Hay personas que no logran controlar el consumo de estas bebidas y se les desarrolla una enfermedad, el alcoholismo. Existen distintas terapias y centros de rehabilitación para ayudar a los consumidores. Uno de ellos es el centro Lüf Kümen, ubicado en Quintero, que busca ayudar y rehabilitar a personas con adicciones de drogas y alcohol.
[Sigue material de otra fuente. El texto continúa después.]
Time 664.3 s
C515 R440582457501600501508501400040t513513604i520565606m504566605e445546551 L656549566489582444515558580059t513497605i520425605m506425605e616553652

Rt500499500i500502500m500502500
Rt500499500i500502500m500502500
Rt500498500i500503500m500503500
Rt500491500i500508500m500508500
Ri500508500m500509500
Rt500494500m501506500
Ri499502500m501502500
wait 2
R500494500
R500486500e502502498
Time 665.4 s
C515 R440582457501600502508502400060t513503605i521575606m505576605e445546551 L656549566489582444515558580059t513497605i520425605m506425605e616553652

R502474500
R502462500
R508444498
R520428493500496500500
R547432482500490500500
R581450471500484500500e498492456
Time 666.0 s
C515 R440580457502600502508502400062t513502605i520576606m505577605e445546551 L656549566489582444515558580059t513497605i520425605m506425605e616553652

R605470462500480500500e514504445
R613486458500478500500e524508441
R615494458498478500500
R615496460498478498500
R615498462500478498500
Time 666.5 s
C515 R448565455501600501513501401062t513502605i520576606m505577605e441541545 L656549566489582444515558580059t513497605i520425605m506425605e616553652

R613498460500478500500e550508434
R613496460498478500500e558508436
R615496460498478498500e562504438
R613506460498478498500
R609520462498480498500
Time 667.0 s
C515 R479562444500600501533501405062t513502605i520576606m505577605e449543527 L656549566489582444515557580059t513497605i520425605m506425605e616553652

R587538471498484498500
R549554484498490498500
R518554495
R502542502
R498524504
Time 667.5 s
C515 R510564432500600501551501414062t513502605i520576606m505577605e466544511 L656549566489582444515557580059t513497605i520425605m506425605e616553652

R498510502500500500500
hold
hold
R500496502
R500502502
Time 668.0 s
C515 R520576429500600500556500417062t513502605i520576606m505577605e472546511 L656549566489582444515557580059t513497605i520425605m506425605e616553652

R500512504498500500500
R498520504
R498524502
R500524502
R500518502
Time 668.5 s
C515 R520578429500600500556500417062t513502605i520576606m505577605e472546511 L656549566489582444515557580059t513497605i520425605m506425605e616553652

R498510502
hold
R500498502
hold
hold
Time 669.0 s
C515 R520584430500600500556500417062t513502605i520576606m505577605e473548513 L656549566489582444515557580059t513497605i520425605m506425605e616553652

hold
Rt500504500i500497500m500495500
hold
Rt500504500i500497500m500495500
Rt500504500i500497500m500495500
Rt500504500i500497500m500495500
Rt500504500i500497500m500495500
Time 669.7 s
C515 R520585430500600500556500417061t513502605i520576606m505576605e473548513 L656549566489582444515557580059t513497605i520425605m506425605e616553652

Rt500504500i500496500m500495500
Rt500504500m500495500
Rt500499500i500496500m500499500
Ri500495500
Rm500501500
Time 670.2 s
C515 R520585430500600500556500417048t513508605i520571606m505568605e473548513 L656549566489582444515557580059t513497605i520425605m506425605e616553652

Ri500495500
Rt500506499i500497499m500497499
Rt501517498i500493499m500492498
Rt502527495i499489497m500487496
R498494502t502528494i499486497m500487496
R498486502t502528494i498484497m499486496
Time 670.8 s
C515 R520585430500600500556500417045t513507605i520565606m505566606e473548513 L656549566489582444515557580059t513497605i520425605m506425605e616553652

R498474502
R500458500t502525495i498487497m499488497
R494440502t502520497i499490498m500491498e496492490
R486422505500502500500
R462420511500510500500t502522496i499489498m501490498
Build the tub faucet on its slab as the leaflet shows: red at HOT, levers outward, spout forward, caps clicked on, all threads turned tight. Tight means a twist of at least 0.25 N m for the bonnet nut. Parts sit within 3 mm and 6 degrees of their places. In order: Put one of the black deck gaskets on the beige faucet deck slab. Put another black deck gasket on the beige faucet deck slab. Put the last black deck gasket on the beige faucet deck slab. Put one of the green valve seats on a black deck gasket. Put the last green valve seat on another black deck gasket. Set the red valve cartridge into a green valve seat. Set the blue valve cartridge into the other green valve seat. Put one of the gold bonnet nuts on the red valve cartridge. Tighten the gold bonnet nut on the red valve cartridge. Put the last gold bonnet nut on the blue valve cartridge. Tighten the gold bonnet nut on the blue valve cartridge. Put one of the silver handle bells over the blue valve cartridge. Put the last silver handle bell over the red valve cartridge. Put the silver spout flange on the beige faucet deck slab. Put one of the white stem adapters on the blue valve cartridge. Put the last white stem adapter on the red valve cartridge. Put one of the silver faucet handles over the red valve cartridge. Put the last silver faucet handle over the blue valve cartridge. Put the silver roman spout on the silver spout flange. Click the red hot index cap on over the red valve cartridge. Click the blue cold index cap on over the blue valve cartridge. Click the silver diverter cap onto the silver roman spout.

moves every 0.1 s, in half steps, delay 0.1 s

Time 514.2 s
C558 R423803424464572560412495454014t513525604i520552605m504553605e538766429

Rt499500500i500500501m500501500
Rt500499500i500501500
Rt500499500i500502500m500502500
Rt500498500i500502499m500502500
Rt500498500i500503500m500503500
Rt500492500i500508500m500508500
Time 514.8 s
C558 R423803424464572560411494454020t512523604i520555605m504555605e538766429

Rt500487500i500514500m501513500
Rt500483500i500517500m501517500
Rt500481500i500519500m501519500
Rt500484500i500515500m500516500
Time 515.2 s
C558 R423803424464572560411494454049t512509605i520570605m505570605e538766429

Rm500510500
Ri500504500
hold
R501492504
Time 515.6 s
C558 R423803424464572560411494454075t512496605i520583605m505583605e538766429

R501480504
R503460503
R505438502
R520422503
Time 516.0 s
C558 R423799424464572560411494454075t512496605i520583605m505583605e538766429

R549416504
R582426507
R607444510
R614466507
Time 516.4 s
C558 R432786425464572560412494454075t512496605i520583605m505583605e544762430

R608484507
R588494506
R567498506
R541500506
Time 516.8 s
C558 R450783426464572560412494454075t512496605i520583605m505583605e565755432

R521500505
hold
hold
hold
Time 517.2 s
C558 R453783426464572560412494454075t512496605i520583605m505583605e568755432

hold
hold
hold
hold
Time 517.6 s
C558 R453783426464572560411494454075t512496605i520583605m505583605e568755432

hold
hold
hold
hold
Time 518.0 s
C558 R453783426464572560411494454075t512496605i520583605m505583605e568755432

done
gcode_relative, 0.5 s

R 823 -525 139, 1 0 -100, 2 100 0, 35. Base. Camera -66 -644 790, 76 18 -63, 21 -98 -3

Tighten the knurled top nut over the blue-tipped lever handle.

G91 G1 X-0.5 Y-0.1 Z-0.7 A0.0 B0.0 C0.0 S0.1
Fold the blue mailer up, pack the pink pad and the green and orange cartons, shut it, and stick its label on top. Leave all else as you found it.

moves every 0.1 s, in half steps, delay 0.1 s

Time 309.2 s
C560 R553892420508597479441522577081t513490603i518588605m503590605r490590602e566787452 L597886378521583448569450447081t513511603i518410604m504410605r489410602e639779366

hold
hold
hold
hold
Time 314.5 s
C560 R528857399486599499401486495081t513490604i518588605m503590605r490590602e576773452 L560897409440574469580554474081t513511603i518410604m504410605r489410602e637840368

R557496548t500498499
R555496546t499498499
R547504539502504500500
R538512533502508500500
Pilar Soto es directora del centro. Dentro del tratamiento que ofrecen están las atenciones psiquiátricas, psicológicas, holísticas y talleres. Tienen un valor mensual y funcionan con donaciones para poder acoger a personas en situación de calle. El rango etario y de género que asiste a este centro son personas principalmente adulto jóvenes, en su mayoría hombres. “Los hombres tienen muchas más redes de apoyo que las mujeres, por ejemplo, las mujeres que son adictas y tienen hijos no pueden internarse porque no tienen quien los cuide”, afirma. También destaca la dificultad que tienen por la poca importancia que les da el país a estos casos. “Le pediría al Ministerio de Salud que pudiera haber más políticas en torno a esta situación, el alcoholismo es una enfermedad que genera muchas pérdidas en todo sentido, humanas o de calidad moral. A estos chicos se les invisibiliza y estigmatiza mucho”, concluye la directora.

Maximiliano Gambetta es terapeuta y trabaja con personas alcohólicas en su rehabilitación, considera que todas las personas son capaces de recuperarse de esta enfermedad con un tratamiento efectivo. “Si ellos están 100% dispuestos a entregar todo, no es tan complicado, la familia tiene que cooperar también. Si no lo hace, se vuelve mucho más difícil”, afirma el profesional. Es fundamental para los pacientes saber cómo comunicar sus sentimientos en toda esta etapa de rehabilitación, para que las personas que están ayudando puedan entender cómo están. “Es importante conocerlos y saber cuál es ese dolor en su interior que los está haciendo generar un dolor que los llevó al consumo. Siempre hay algo que ocurrió y, cuando no se enfrenta, se llegan a estas situaciones”, concluye el terapeuta.

Mauricio (62) es un exadicto. Toda su vida consumió alcohol en grandes cantidades y su entorno también. Para él era algo normalizado. No le tomaba el peso al daño que se estaba causando. Un día, fue a un bar con su hermano menor Ariel, de 44 años. Ambos consumieron alcohol en grandes cantidades y, al volver a casa, tuvieron un accidente de tránsito que terminó con la vida de Ariel. Desde ese momento, Mauricio dejó por completo esta adicción y comenzó un proceso de rehabilitación. “Para mí era normal tomar todos los días, me gustaría haberme dado cuenta de otra manera que no era lo correcto, no con la muerte del Ariel. Por eso ahora hago todo para no caer de nuevo en esa adicción que mató a mi hermano”, señala.

La situación del alcoholismo en Chile demuestra que no se trata de un problema aislado, sino de una enfermedad que requiere redes de apoyo, empatía social y políticas públicas. Historias como la de Mauricio reflejan el costo más alto de esta adicción, pero también recuerdan que, con el tratamiento adecuado y el respaldo familiar, la rehabilitación y el cambio siempre son posibles.